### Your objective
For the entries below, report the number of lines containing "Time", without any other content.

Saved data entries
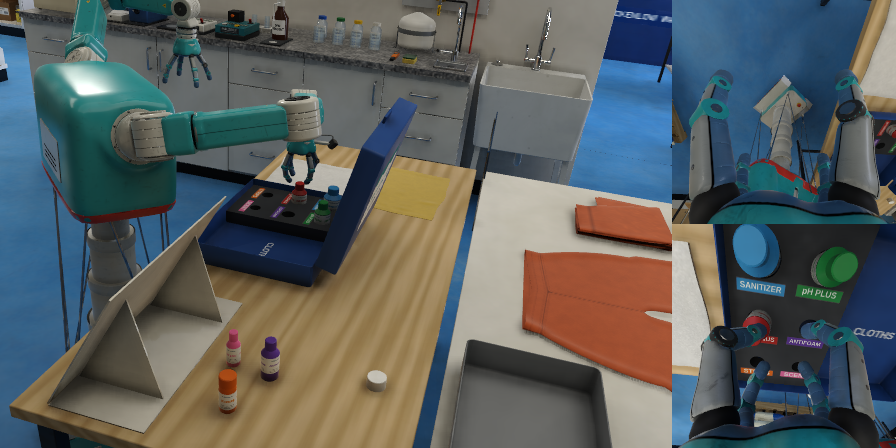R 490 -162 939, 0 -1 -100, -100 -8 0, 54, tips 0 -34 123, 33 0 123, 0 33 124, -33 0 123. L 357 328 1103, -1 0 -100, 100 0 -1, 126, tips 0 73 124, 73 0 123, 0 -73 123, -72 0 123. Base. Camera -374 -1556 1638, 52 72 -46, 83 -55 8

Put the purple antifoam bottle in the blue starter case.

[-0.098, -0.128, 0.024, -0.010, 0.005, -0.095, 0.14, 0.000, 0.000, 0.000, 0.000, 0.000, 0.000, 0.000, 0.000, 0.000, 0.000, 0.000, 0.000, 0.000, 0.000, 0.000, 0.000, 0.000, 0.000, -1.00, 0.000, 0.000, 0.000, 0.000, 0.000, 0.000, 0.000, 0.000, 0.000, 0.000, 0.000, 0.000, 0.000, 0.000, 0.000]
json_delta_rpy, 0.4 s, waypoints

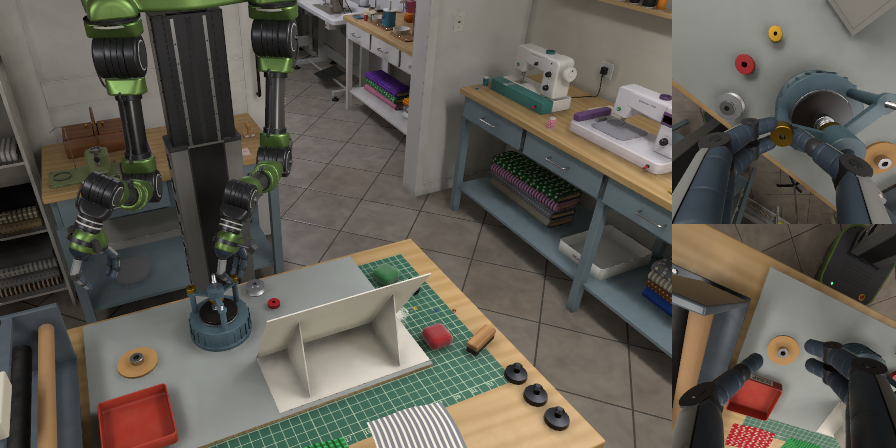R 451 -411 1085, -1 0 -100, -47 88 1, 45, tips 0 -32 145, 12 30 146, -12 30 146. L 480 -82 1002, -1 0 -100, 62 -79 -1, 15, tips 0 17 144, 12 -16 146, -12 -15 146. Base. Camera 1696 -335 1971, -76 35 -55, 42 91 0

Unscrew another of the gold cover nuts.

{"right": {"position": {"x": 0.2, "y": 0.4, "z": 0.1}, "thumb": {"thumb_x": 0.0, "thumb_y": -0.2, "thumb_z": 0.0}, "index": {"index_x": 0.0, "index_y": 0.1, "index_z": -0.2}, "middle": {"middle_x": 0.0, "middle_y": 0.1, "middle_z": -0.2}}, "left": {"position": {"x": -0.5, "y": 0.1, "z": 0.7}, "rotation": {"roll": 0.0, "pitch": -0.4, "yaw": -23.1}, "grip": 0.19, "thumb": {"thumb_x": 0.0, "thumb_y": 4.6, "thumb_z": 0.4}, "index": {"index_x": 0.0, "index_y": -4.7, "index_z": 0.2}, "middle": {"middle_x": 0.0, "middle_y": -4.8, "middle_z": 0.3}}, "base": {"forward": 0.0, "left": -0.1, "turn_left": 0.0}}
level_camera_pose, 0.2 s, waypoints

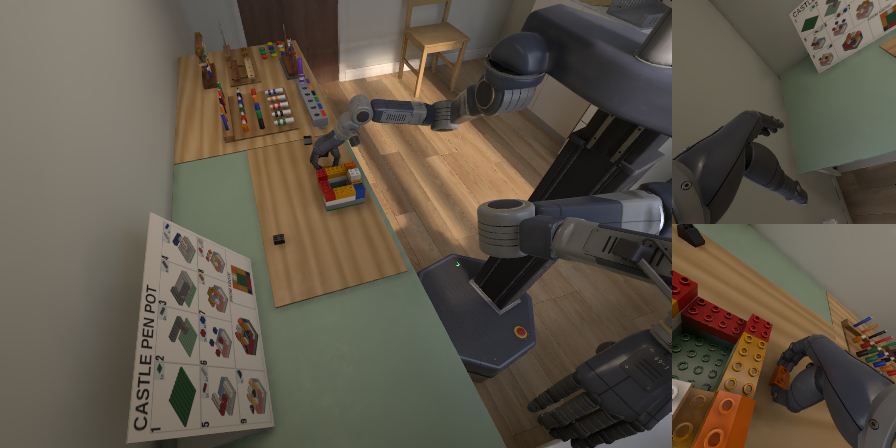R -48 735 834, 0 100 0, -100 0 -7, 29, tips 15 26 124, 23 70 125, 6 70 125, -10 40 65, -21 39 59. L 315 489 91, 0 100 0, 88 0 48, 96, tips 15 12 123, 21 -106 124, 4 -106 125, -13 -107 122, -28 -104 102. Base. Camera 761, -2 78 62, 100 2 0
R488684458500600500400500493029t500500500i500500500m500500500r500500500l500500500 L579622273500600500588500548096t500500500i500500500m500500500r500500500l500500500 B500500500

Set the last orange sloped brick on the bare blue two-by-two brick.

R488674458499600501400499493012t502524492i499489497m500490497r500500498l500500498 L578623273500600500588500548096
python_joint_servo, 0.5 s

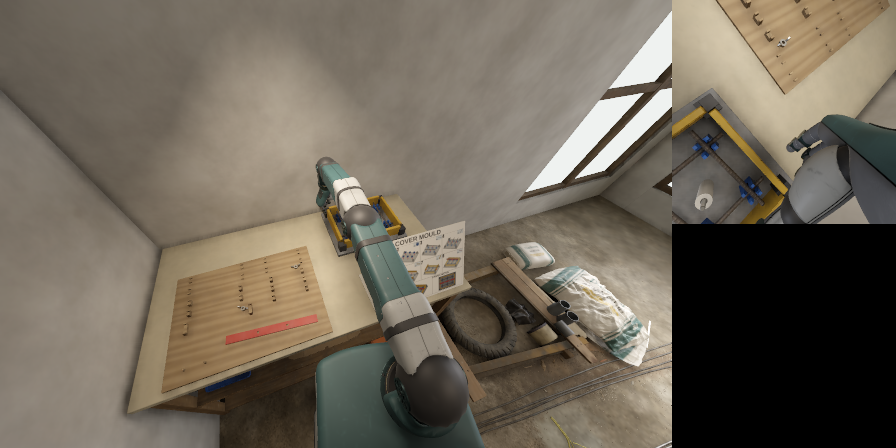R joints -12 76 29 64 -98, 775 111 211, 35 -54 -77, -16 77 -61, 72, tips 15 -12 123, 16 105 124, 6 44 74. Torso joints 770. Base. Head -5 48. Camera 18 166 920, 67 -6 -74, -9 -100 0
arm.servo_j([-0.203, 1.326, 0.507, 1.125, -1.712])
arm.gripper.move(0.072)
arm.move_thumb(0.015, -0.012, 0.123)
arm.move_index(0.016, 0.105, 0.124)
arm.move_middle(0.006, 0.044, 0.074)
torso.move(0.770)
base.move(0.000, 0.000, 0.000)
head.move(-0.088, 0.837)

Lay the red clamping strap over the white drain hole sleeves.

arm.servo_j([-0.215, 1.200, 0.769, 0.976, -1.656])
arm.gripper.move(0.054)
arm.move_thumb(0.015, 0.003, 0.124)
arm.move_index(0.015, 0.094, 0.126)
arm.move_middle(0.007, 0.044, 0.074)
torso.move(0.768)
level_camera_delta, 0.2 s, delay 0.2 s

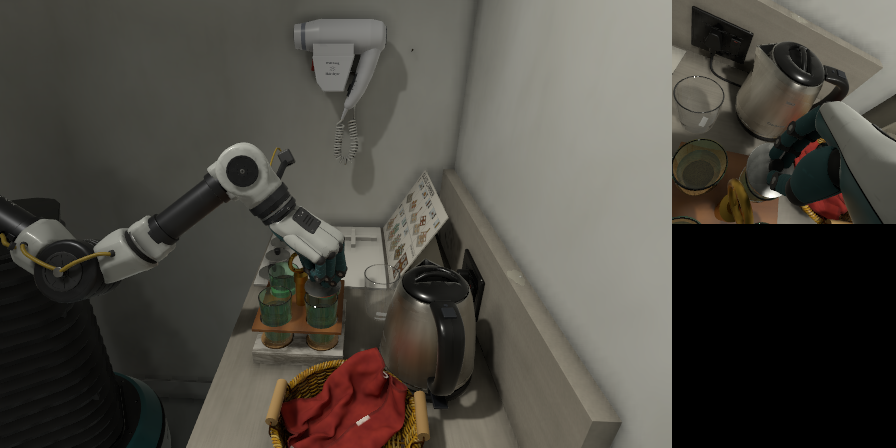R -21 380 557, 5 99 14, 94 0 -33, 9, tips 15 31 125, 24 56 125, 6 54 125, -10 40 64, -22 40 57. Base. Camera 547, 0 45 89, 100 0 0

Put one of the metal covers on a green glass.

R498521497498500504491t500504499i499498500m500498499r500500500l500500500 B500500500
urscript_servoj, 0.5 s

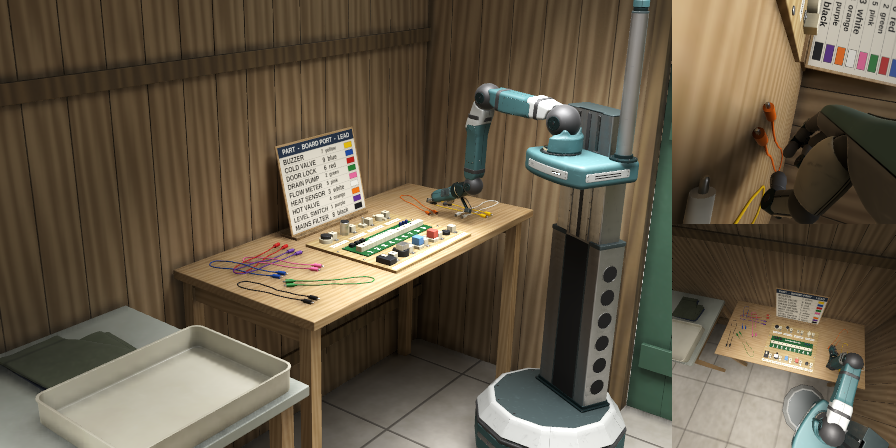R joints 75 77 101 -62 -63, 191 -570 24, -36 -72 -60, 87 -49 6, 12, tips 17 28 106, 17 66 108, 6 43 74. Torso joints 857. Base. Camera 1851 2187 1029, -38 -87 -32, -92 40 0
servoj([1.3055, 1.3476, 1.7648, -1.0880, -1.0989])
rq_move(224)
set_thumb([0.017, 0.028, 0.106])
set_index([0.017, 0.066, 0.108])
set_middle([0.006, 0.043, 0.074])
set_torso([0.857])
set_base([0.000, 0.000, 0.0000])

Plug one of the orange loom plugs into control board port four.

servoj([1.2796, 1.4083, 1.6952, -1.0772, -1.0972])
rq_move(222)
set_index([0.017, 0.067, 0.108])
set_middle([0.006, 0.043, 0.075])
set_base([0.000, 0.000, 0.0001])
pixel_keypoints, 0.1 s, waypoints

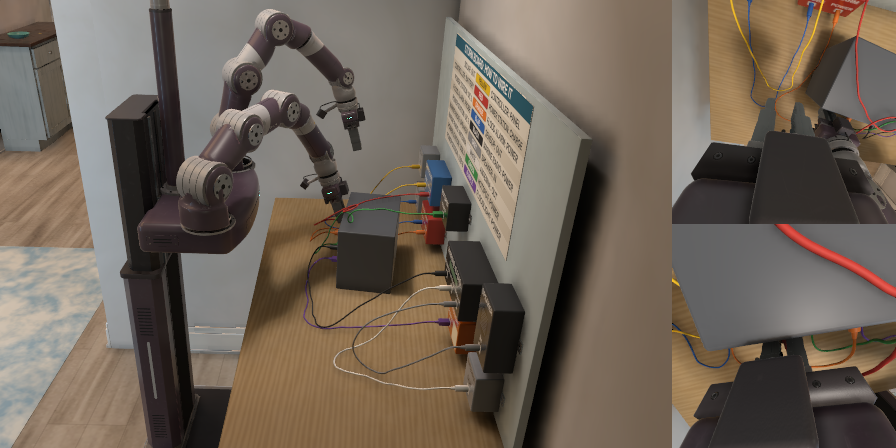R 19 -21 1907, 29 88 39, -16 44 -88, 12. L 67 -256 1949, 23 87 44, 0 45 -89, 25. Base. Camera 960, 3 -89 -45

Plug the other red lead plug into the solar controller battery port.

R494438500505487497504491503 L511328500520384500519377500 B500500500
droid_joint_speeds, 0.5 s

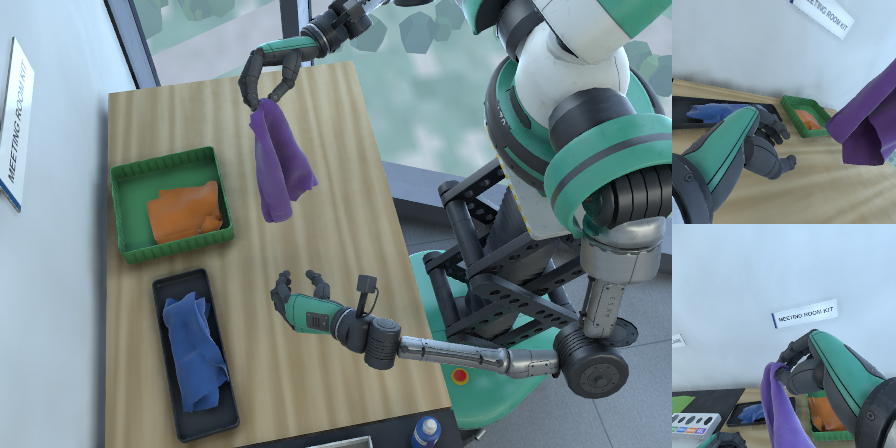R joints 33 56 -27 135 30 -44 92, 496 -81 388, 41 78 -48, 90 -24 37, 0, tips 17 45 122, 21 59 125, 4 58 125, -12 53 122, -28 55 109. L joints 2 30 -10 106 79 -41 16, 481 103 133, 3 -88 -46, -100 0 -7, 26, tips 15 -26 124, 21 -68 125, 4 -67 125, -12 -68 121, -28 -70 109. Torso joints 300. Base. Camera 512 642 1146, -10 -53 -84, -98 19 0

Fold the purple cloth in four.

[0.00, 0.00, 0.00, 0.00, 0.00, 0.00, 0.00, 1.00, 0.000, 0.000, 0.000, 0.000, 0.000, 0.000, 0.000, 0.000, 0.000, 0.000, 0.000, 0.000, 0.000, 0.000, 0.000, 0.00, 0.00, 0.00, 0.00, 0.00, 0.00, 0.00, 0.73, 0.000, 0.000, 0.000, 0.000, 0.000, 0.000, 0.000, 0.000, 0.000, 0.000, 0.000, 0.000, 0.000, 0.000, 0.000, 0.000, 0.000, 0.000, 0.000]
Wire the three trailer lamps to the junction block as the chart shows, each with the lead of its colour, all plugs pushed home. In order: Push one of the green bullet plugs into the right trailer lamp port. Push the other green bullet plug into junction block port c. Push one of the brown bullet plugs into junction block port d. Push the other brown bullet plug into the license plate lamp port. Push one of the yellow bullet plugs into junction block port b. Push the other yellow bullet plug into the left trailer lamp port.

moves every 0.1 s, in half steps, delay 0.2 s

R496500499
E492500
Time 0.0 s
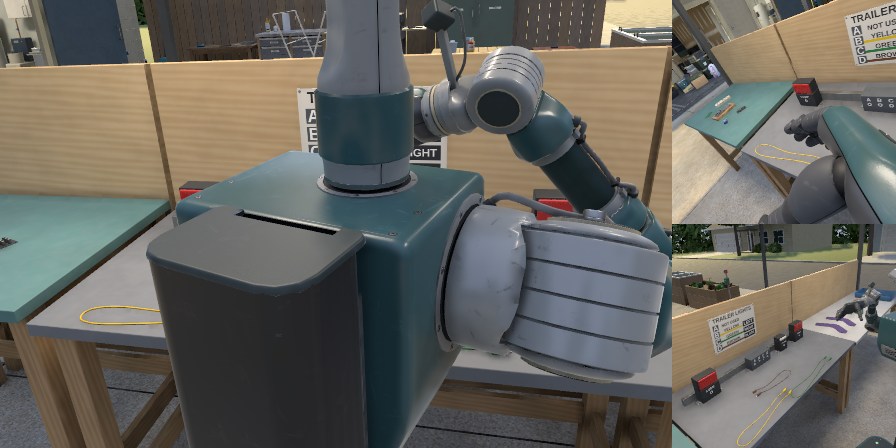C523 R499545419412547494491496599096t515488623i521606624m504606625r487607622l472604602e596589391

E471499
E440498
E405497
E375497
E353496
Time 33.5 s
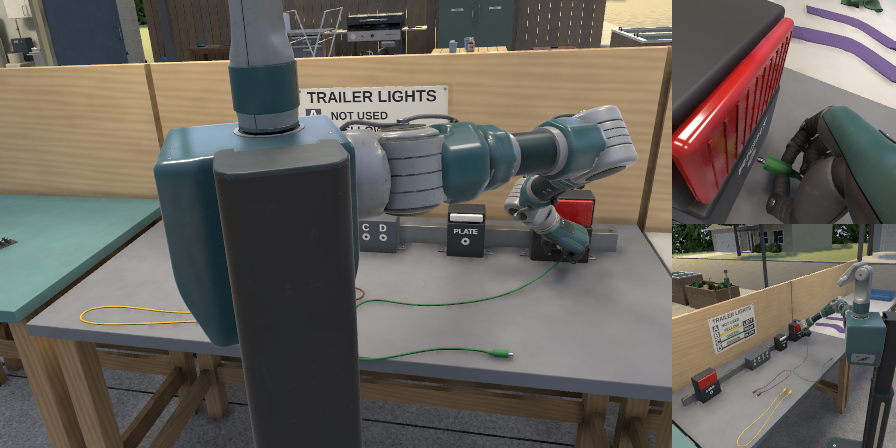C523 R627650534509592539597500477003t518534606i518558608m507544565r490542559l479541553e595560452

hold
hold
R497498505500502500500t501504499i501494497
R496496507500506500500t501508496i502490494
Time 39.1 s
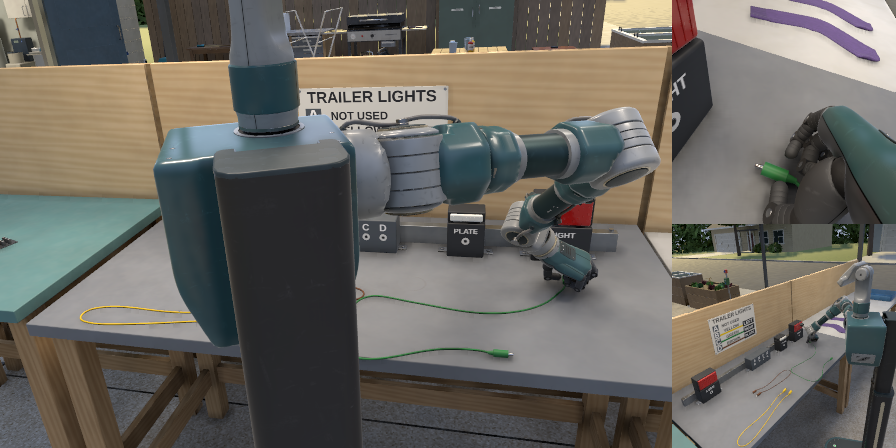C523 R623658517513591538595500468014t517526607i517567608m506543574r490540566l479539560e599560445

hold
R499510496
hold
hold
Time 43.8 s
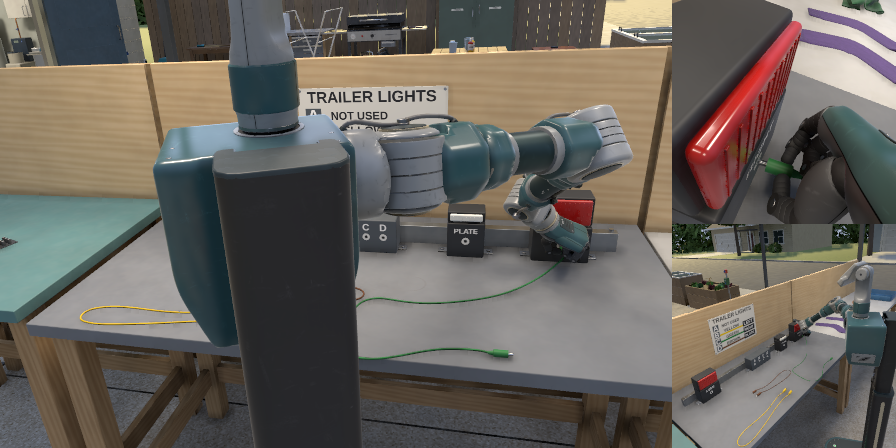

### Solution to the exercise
4